軍隊とブーツ
出典: フリー百科事典『ウィキペディア(Wikipedia)』 (2021/10/11 01:27 UTC 版)
軍隊においては、軍服(軍装品)の一種たる軍靴としてブーツが採用されることが極めて多い。この軍用ブーツの場合、日本では上述の乗馬ブーツを長靴(ちょうか)、脛の中間のあたりまでの長さのものを半長靴(はんちょうか)、踝まであるレースアップ(編上げ)タイプの物を編上靴(へんじょうか、自衛隊においては半長靴と呼称)と主に称する。編上靴には脚絆(ゲートル、レギンス。巻脚絆、革脚絆)を合わせて着用されることがある。 脚、足部の保護、足を挫いて捻挫することの防止、保温、ズボン裾の汚れの防止、制服上の差別、儀礼等を目的に着用されている。 軍馬に跨る乗馬本分の軍人(騎兵など)は長靴を履きまた拍車を付けていたが、軍隊の機械化(自動車化)により馬が軍隊で使用されなくなるにつれて拍車共々乗馬ブーツは余り使用されなくなっていった(アメリカ陸軍、イギリス陸軍など)。
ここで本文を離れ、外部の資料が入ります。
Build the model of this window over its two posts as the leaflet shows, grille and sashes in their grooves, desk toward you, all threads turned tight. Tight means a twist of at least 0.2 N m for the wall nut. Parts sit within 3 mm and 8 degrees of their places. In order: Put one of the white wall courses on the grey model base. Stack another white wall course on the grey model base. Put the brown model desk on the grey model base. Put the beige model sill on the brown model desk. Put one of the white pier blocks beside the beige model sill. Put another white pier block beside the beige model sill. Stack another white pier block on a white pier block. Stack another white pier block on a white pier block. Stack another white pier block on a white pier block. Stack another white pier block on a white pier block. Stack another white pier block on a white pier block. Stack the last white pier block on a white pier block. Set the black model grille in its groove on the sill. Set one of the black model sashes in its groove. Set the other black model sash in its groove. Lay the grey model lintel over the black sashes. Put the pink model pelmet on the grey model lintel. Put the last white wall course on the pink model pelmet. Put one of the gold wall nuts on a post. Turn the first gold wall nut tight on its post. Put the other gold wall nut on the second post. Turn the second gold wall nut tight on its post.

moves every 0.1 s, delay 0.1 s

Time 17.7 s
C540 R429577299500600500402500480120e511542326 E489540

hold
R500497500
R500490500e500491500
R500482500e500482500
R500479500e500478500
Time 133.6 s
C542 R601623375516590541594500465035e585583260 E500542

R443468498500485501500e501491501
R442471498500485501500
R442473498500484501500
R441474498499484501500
反面、概ね第二次世界大戦までの近代各国軍(ドイツ国防軍・武装親衛隊、日本陸軍、ソビエト労農赤軍、イタリア王立陸軍、フィンランド陸軍など)では乗馬文化の名残や未だ続く軍馬の利用を含め、乗馬本分の関係無しに乗馬ブーツと対になる乗馬ズボンの組み合わせは将校准士官を中心にポピュラーであった。 第二次大戦後は一部の軍隊(東ドイツ軍、ソビエト連邦軍など)で引き続き長靴が採用されているところもあったが、冷戦終結後の現代の今日では、昔ながらの長靴を採用している軍隊は、栄誉礼やパレード(観兵式・観閲式)などといった式典・行事における儀丈用としてのみ使用されていることが大半で(ドイツ連邦軍、ロシア連邦軍、フランス共和国軍、中国人民解放軍、朝鮮人民軍など)、戦闘用(戦闘服)としては編み上げの半長靴が主流である。なお、戦地や訓練・演習以外の通常勤務(常勤)では、主に普通の紳士靴である革靴(ビジネスシューズ)、古くはトラッドなサイドゴアブーツが主に着用され、これらは半靴(はんか)や短靴(たんか)と呼ばれる。